我們嘗試以添加良好導體：石墨，與染料敏化太陽能電池中的二氧化鈦奈米粒子形成複合材料，藉以研究它對染料敏化太陽能電池光電轉換效率的影響。
我們利用了改良式 Hummer’s 方法合成氧化石墨，再用化學還原方法將氧化石墨還原；此二步驟的產物皆以紫外-可見光光譜儀和傅立葉紅外光光譜儀鑑定產物。
另外，實驗中發現，在製做二氧化鈦光陽極的時候加入少許的乙醇，能夠提高染料敏化太陽能電池的光電轉換效率，開路電壓 0.68 V，斷路電流 16.36 mA/cm2 ，填充因子 0.49，光電轉換效率達到 7.11%，比起未加入乙醇的二氧化鈦電極所製做的太陽能電池開路電壓 0.66 V，斷路電流 11.24 mA/cm2 ，填充因子 0.48，光電轉換效率4.50%，整體表現都要來的好。
而在二氧化鈦中加入還原的氧化石墨的複合材料製做成的染料敏化太陽能電池，開路電壓 0.68 V，斷路電流 18.48 mA/cm2 ，填充因子 0.51，光電轉換效率達到 7.83%。此結果顯示添加了還原的氧化石墨確實可以提升電子轉移的效率，產生較大的光電流。

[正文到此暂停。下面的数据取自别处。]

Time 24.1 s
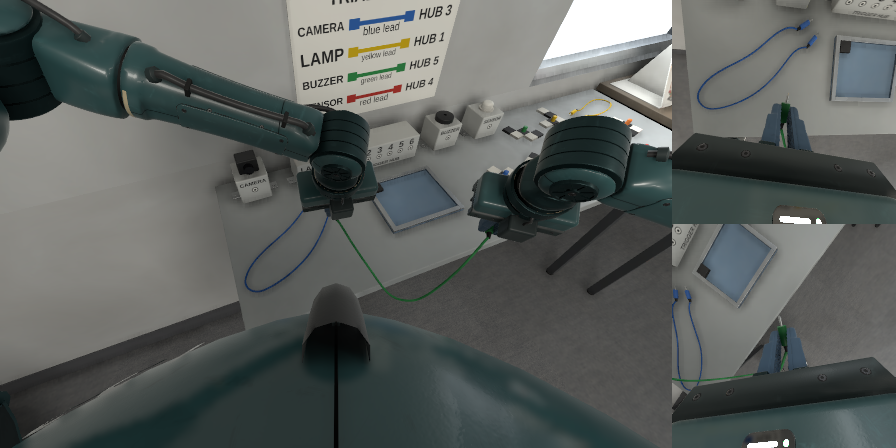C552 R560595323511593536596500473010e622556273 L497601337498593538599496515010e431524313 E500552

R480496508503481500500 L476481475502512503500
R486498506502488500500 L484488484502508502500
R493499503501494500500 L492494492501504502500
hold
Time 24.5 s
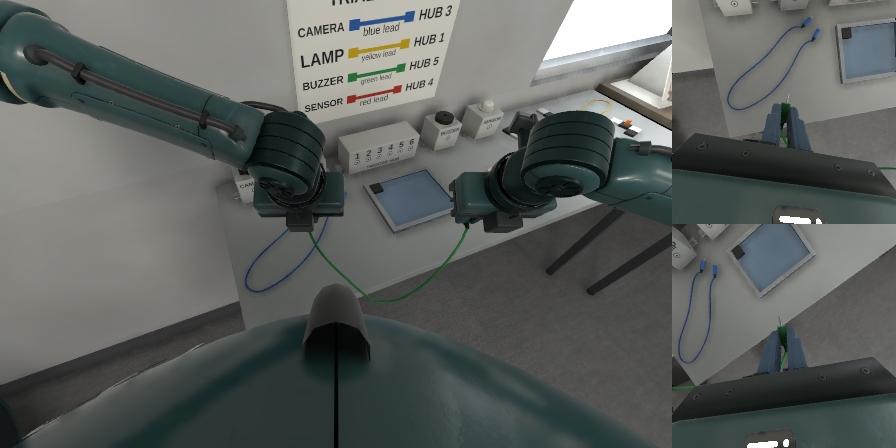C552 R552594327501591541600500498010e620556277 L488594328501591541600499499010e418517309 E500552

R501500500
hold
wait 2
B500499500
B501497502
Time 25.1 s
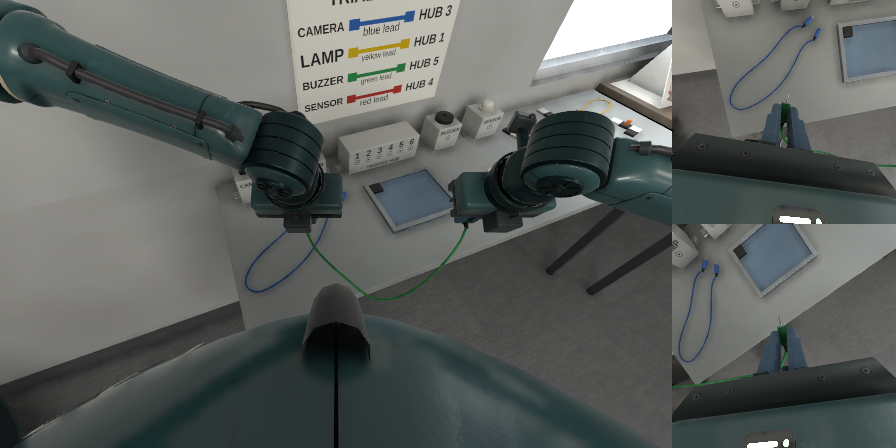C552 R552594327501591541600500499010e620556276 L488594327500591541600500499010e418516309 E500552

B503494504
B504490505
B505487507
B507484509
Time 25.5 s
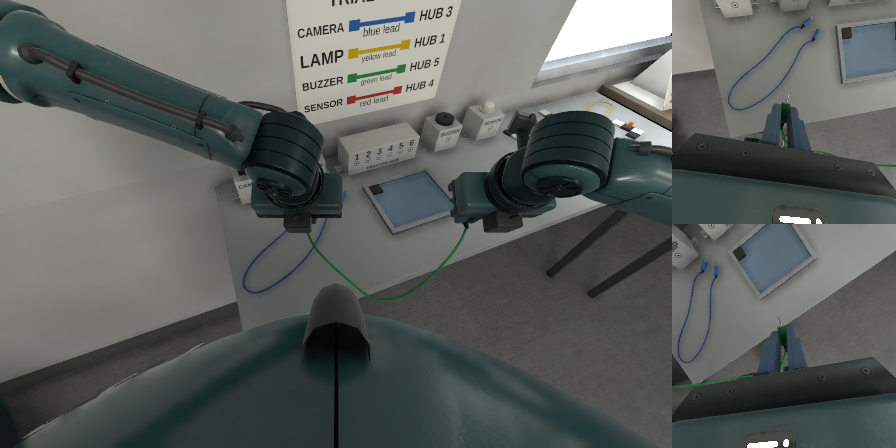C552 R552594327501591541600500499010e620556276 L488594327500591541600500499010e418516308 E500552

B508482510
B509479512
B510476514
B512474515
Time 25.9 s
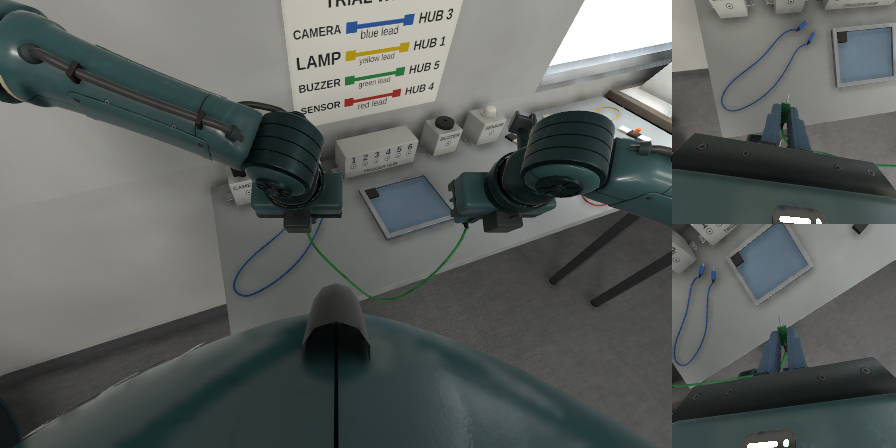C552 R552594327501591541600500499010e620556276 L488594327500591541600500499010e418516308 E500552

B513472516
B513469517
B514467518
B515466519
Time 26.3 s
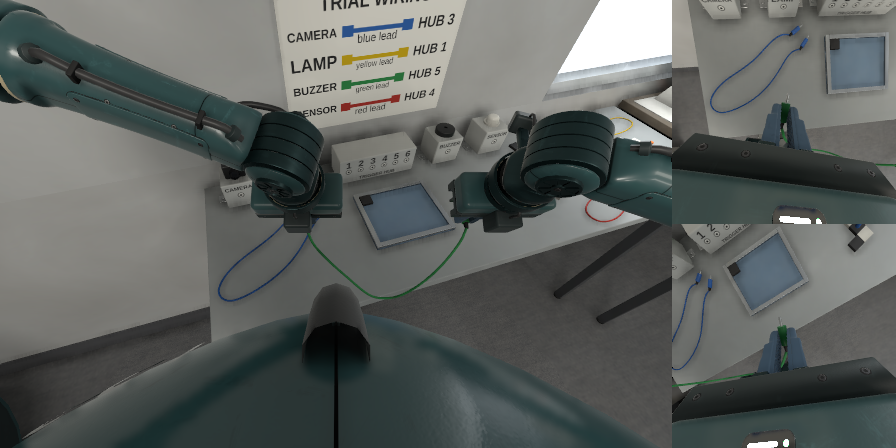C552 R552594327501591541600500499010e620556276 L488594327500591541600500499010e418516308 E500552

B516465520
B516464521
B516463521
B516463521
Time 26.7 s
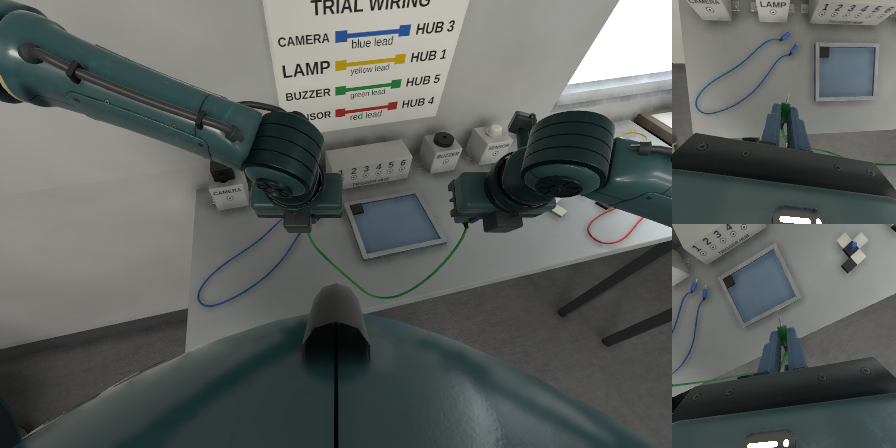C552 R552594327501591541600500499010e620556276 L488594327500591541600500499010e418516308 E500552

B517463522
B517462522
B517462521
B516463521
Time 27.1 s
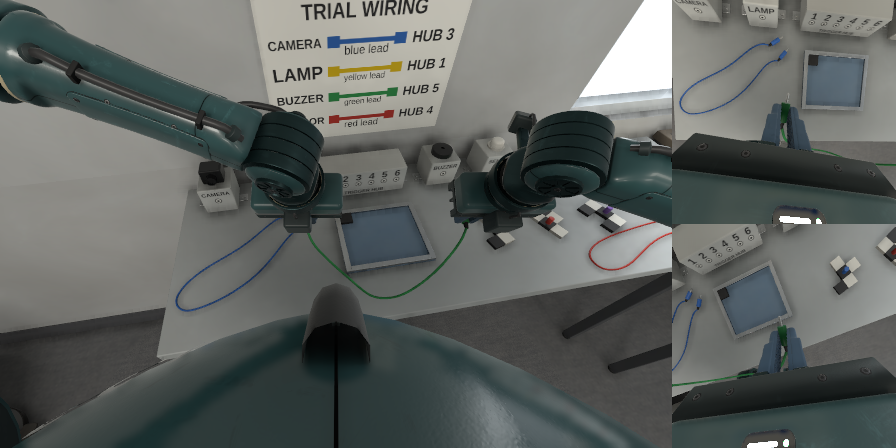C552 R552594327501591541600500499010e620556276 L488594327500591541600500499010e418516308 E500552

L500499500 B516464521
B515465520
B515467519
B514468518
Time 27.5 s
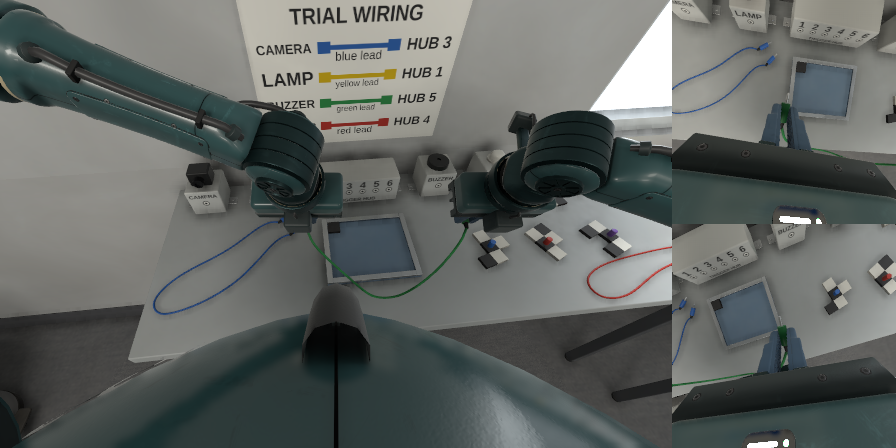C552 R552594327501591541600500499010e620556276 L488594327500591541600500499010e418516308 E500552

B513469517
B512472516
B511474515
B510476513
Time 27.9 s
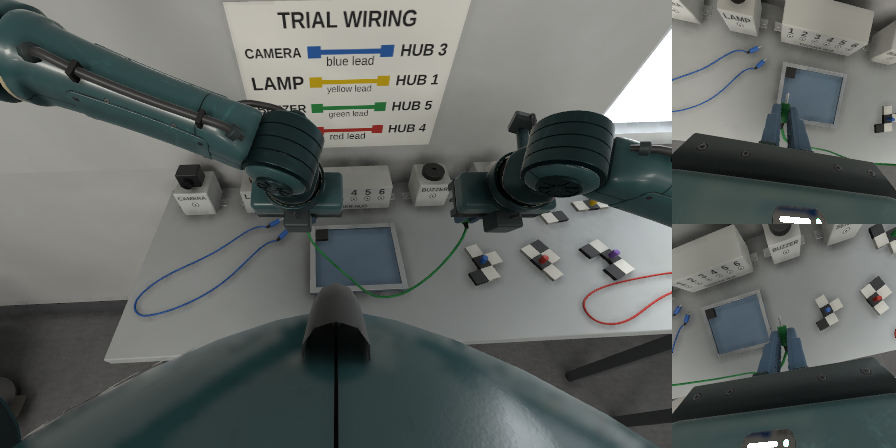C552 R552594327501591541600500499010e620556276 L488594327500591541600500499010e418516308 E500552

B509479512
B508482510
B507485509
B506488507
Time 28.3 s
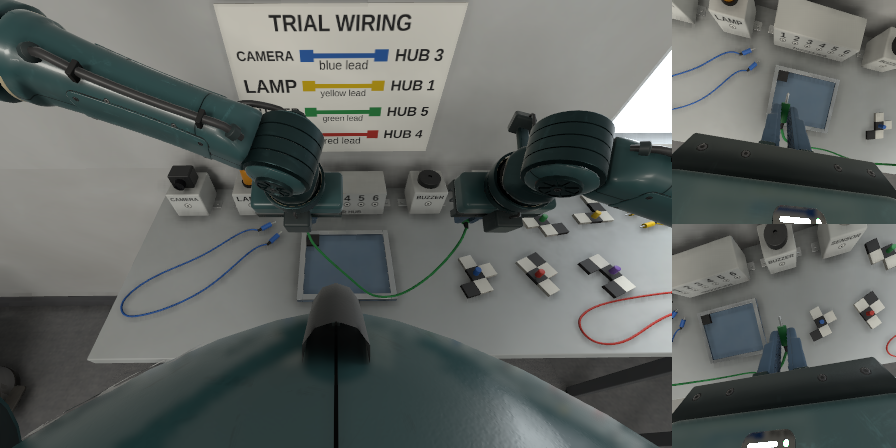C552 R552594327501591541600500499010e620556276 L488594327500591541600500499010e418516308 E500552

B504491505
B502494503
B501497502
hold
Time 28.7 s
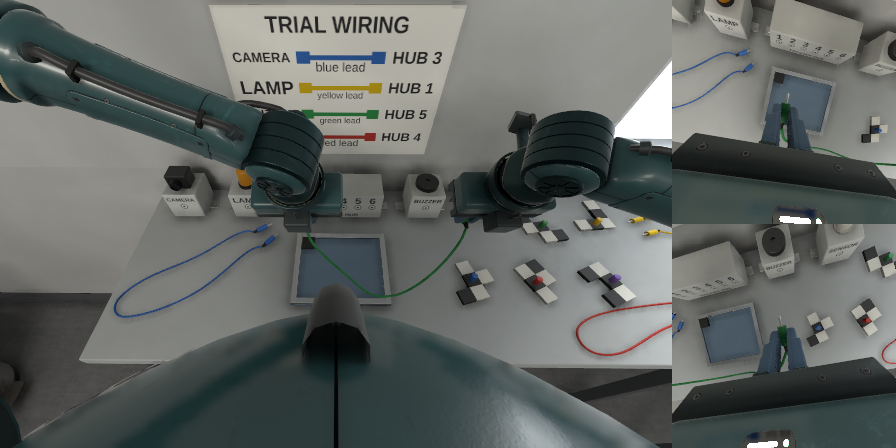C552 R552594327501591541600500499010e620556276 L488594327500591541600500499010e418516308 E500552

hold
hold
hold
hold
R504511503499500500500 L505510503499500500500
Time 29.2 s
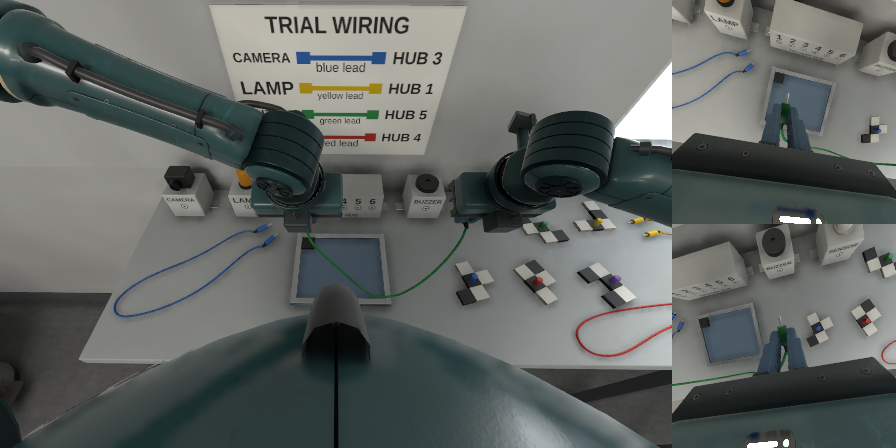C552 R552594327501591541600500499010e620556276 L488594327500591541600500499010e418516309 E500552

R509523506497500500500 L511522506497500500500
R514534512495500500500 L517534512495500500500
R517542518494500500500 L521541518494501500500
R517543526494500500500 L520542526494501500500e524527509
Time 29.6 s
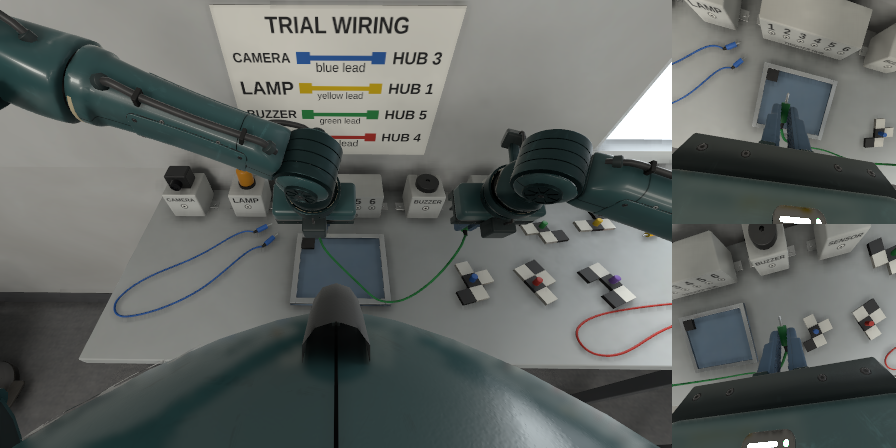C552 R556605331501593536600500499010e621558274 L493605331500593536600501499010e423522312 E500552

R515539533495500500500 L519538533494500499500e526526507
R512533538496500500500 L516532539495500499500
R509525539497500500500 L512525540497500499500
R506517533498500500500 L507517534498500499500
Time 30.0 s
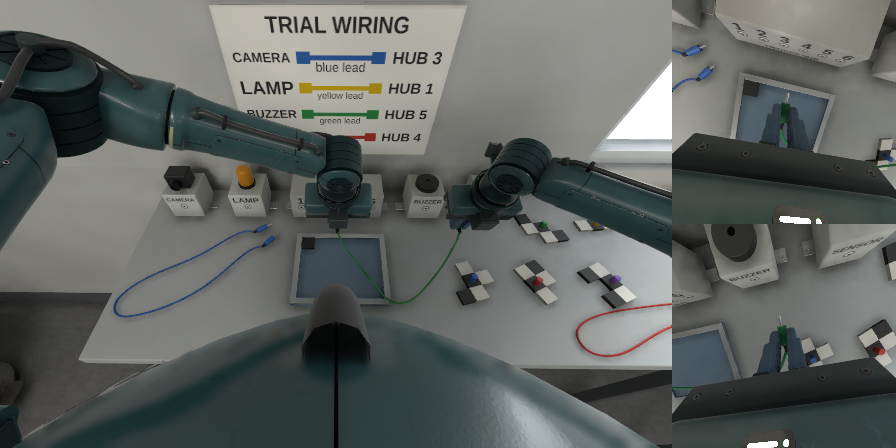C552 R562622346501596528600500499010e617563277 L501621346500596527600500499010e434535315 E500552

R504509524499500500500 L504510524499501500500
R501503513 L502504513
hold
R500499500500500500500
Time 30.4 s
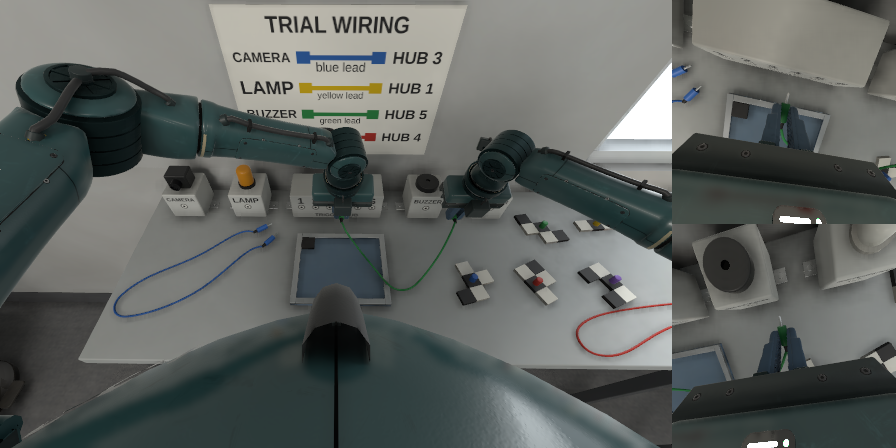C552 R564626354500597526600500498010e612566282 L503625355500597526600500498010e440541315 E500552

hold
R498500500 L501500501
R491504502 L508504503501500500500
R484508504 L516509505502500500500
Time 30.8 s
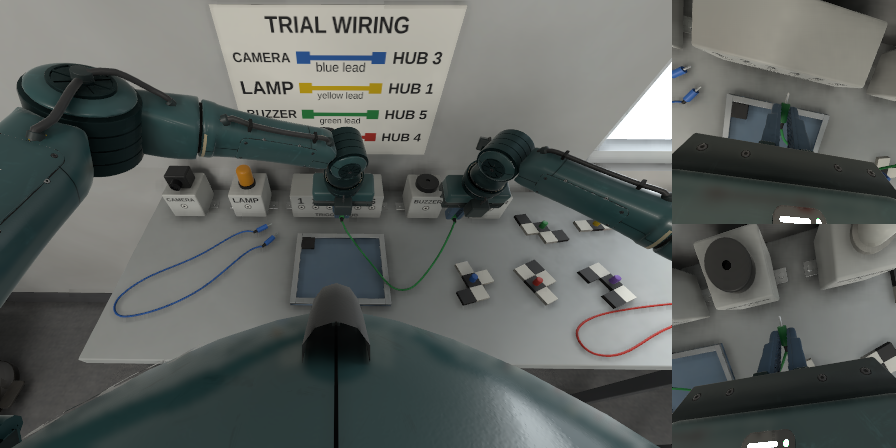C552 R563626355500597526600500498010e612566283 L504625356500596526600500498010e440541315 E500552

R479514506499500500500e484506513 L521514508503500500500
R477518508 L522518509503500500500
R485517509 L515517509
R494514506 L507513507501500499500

In my study, I attempted to use the high electrical conductivity of graphite modified TiO2 nanoparticles to study the effect of graphite modification to the performance of dye-sensitized solar cell.
Graphite oxide (GO) was successfully prepared by the improved Hummer’s method. Graphenes that from the as-prepared GO reduced with hydrazine hydrate and sodium borohydride were characterized by Fourier transform infrared spectroscopy (FT-IR) and UV-visible spectroscopy.
The performance of TiO2 based DSSC revealed a short-circuit photocurrent density of 11.24 mA/cm2, an open-circuit voltage of 0.66 V, and a fill factor of 0.48, yielding an overall conversion efficiency of 4.50%. The TiO2 / r-GO composite based DSSC showed higher efficiency than those standard DSSC, revealed a short-circuit photocurrent density of 18.48 mA/cm2, an open-circuit voltage of 0.68 V, and a fill factor of 0.51, yielding an overall conversion efficiency of 7.83%. On the other hand, we found the DSSC that treated with small amount of alcohol in making the TiO2 paste showed superior performance to that with untreated photoanode, the ratio of energy conversion efficiency being 7.11% to 4.50%.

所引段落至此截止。